Cool minced meat as a filling for baked or fried pies.
Stuffing for mince pies with mushrooms, potatoes and celery
- minced chicken - 0, 5 kg;
- fresh champignons - 0, 25 kg;
- potatoes - 0, 2 kg;
- onions - 0, 2 kg;
- celery stalk - 100 g;
- rosemary, sage, salt - to taste;
- butter - how much will leave.
- Boil the potatoes in a uniform, peel, cut into small cubes.
- Onion, freeing from the husk, cut into small pieces.
- Wash the celery stalks, cut off the rough lower parts. Cut the stalks into small cubes.
- Wash, dry, and cut mushrooms into cubes about a centimeter or less.
- Melt the butter in the pan. Put onion in it, lightly browned.
- Add celery and mushrooms. Cook them until excess liquid has evaporated from the pan.
- Add minced meat, salt, seasonings. Stir.

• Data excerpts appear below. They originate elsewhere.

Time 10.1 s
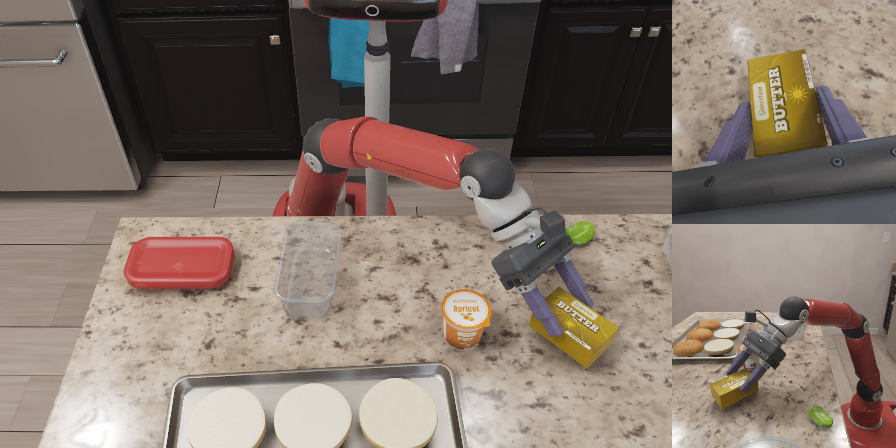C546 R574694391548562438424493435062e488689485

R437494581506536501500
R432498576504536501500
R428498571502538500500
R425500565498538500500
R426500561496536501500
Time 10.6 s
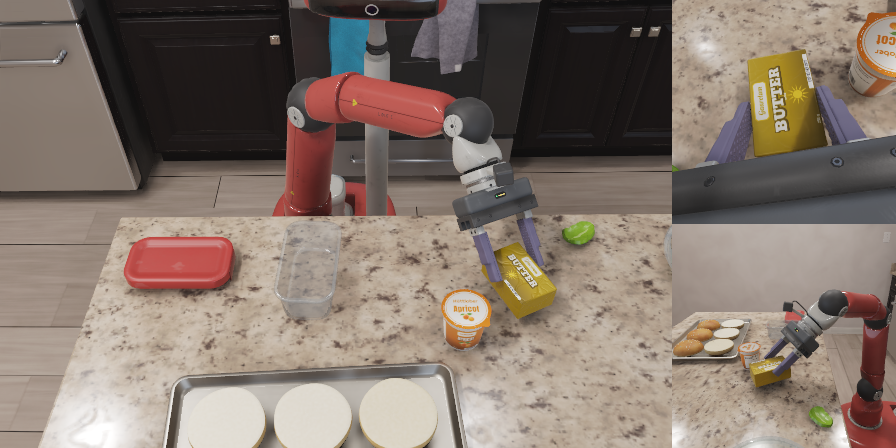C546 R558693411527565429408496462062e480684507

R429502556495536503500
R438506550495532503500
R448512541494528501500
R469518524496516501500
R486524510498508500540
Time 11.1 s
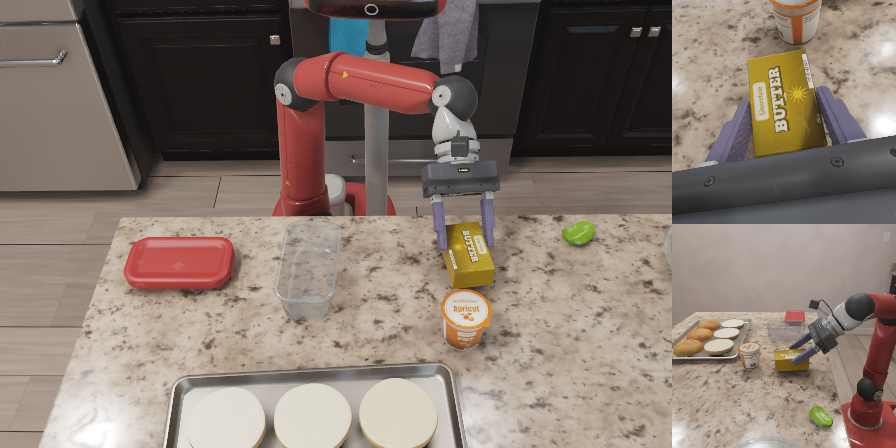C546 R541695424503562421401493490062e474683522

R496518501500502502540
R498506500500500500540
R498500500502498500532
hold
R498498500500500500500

- Stew stuffing until done. Drain off excess liquid if it remains in the pan by this time.
- Transfer the contents of the pan to the shredded potatoes, mix.
Pies stuffed with minced meat, mushrooms and celery are fragrant, juicy, tasty. Such baking is not ashamed to put on the festive table.
Patties are among the most popular pastries. They were baked by our grandmothers, they are prepared by modern hostesses. Pies with meat filling, which is often made from minced meat, are considered the most satisfying. There are many recipes for its preparation, so everyone can choose an option to taste.